LA JETA DEL ROJERÍO DIVINO

Haz lo que digo, no lo que hago. Buena máxima para todos aquellos cara duras que no se cansan de predicar una cosa para los demás y de hacer lo contrario cuando de ellos mismos se trata.

No es ninguna novedad la hipocresía e incoherencia de la gauche divine, tan amante de la buena vida, los lujos y la molicie burguesa mientras liberan al mundo de la opresión capitalista o fascista. Desde el mayo del 68, la izquierda europea y la yanqui tiene más que ver con el pijerio que con el obrero, y su revolución, más con las intrigas de salón que con la rebelión contra el sistema.

Hombre (con perdón por el pecado de género) , ¿acaso los rojos no tienen derecho a enriquecerse? Especialmente si la fortuna proviene de un sueldo o la subvención pública, ingresos limpios, bien ganados por servir al pueblo, en vez de la sucia actividad privada que sólo sirve a los mercados.

Así que no se les ocurra criticar a la Ministra de Trabajo por redecorar su despacho y subirse el sueldo un 30 % cuando campaba por el Ayuntamiento de Ferrol, ni rechistar porque la amplia plantilla de los señores ministros que ha montado este gobierno de progreso se lleva “pa la saca” 1.861.444’48 eurazos todos los meses, ni se escandalicen cuando vean como reparten a diestro y siniestro cargos ministeriales para contentar a toda la ristra de jefecillos de Podemos y el PSOE que hay que colocar.

Las altas responsabilidades que asumen como virtuosos salvapobres, apóstoles del feminismo, incansables perseguidores de malvados franquistas, constructores de utopías multiculturales y flagelo de contaminadores, les hacen merecedores de estupendos sueldos públicos, despachos de lujo y coche oficial.

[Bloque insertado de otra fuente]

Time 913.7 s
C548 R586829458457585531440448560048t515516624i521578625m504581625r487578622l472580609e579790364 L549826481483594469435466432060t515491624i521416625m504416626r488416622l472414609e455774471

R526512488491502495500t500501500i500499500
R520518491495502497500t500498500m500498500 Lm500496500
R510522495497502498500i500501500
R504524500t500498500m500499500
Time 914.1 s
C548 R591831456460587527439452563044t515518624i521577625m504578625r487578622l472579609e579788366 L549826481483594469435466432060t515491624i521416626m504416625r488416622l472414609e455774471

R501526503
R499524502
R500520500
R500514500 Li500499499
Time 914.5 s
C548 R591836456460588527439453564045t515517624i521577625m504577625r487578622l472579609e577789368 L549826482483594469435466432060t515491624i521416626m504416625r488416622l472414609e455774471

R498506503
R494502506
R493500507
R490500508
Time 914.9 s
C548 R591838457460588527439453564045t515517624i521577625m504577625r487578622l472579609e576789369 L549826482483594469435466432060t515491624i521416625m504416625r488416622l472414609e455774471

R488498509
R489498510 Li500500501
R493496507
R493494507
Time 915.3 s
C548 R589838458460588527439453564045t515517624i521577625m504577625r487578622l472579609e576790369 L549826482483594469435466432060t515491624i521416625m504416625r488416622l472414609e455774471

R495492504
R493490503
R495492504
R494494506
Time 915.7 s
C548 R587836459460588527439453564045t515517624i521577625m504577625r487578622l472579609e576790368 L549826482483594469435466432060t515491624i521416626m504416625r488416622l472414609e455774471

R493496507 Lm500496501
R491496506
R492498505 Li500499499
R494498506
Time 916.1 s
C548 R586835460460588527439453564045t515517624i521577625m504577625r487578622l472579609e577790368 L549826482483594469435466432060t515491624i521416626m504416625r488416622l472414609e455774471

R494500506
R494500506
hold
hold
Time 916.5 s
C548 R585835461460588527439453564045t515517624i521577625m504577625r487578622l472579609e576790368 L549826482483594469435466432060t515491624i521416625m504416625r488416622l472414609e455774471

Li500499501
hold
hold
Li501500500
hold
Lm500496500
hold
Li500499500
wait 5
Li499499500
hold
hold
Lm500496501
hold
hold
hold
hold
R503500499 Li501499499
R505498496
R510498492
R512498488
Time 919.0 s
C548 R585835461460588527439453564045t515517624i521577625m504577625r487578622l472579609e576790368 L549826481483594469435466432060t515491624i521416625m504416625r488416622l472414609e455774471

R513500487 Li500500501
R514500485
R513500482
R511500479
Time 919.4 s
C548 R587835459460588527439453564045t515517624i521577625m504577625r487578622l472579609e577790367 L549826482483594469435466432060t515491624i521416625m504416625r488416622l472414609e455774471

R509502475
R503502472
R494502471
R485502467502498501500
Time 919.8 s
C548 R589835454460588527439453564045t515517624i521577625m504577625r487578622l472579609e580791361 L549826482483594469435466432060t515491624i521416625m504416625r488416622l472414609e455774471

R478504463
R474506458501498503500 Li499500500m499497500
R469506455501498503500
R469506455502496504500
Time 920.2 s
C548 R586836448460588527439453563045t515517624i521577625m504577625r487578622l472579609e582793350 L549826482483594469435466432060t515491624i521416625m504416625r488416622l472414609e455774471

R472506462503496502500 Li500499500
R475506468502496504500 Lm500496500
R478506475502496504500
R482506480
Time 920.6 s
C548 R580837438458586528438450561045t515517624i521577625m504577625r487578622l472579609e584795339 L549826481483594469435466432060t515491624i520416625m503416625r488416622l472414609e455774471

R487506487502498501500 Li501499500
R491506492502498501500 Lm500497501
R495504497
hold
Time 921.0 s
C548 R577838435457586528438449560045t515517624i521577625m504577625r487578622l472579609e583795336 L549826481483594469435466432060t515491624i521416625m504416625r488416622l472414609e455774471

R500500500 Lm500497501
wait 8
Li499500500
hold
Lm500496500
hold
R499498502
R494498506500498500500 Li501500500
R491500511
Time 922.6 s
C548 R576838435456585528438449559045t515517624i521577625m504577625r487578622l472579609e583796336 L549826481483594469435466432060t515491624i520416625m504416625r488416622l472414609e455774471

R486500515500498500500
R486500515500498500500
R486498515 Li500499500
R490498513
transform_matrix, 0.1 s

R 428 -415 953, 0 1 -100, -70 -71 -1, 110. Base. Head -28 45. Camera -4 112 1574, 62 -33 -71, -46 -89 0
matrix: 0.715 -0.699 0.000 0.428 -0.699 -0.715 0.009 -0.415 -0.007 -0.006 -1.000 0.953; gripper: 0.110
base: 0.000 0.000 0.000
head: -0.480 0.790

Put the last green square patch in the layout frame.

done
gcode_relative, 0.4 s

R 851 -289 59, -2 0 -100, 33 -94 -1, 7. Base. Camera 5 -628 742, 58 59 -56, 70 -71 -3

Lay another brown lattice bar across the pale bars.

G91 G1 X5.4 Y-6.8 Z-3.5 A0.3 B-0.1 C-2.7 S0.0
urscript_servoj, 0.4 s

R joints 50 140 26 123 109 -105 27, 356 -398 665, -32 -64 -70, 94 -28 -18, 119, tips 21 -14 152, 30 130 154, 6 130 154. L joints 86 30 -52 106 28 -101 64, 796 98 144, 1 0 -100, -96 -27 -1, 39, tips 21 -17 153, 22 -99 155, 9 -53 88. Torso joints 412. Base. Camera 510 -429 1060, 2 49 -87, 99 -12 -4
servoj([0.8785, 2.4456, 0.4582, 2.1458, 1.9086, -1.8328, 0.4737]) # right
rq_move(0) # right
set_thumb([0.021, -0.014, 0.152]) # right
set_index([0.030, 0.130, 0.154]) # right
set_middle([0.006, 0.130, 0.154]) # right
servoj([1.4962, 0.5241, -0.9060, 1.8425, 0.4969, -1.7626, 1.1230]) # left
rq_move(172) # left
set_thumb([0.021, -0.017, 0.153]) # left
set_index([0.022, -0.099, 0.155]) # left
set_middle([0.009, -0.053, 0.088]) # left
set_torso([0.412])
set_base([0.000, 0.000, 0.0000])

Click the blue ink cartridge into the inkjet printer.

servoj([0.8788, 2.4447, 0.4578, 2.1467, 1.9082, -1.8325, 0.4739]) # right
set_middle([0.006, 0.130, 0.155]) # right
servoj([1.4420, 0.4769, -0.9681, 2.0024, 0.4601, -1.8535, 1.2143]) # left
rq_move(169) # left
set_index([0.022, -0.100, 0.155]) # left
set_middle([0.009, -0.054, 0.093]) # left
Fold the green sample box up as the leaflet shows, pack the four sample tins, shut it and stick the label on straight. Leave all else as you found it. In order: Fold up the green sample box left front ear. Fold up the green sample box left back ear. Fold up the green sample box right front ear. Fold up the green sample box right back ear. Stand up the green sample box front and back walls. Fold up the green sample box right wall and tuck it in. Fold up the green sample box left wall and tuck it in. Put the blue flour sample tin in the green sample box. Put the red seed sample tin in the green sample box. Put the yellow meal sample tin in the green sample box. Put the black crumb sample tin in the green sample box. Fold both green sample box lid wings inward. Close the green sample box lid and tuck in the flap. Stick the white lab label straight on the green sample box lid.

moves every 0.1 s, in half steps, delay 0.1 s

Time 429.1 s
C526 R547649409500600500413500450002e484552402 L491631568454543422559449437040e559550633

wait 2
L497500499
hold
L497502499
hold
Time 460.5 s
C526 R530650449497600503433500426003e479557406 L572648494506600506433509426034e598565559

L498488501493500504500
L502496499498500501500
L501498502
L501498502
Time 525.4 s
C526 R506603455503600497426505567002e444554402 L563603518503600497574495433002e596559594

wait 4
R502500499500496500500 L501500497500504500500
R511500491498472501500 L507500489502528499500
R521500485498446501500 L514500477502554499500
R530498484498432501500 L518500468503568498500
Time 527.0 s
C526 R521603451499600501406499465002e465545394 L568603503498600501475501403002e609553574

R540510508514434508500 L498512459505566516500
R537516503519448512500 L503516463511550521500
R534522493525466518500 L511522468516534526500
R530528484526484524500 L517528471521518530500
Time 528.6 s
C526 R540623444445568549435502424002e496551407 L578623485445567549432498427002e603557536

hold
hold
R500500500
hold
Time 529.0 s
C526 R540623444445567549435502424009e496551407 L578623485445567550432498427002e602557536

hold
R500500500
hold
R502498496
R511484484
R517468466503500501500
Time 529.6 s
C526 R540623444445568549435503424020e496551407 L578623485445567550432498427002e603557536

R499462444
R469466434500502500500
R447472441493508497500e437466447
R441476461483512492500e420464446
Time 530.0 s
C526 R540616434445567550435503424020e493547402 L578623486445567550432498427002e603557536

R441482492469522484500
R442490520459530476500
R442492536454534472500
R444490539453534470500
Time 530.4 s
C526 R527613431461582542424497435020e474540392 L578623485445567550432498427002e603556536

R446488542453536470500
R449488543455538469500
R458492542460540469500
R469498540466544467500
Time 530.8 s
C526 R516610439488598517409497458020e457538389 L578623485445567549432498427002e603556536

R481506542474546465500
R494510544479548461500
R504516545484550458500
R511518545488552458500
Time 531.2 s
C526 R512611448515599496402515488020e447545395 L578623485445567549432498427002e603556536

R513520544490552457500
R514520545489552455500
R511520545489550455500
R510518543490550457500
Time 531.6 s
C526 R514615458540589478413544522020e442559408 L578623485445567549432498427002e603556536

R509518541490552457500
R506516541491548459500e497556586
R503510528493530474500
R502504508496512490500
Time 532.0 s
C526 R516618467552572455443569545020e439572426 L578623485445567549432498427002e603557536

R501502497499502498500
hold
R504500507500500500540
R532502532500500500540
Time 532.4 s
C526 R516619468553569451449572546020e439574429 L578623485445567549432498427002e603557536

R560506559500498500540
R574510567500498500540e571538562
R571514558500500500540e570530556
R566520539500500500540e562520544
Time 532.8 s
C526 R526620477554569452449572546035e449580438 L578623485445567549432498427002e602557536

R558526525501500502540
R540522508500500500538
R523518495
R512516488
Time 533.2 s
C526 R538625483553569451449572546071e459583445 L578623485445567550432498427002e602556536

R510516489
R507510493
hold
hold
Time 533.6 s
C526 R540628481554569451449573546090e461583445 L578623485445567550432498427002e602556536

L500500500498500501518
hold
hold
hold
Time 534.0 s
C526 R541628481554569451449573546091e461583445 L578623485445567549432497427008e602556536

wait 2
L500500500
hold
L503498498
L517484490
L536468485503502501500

¿Cómo regatearles un vinito, una tapita y una copita cuando van en el Falcón de sitio en sitio liberándonos de la explotación? Todo será poco pago para agradecer su lucha por conducirnos al paraíso socialista. Que no sea por mariscadas y señoritas de compañía.

Además, no deben olvidar que si ellos acumulan riquezas nunca es a costa de la solidaridad con los más débiles. Si no, que se lo pregunten a Manuel Castells y su sociedad opaca, a Maxim Huerta y sus enjuagues con Hacienda o a Almodóvar y sus paraísos fiscales en Panamá.

¿Por qué Roures no va a ser un plutócrata multimillonario, Celaá tener un montón de viviendas de lujo o el matrimonio Pabla e Ireno gozar de un casoplón en Galapagar? Al fin y a la postre ya nos lo ha dejado claro el Gran Wyoming, al explicarnos su patrimonio inmobiliario, si ellos tienen propiedades es porque se lo han currado, no como los demás, fachas de mierda, que lo han conseguido a costa de los menesterosos y encima sin pagar apenas impuestos.

Terminemos acudiendo de nuevo a la sabiduría popular: quien reparte, se lleva la mejor parte. Así que a quien le extraña que en esto de la redistribución de la riqueza, los repartidores no paren de vender su sociedad igualitaria mientras se ponen las botas a costa de los que de verdad sacan adelante la sociedad con su esfuerzo y su trabajo.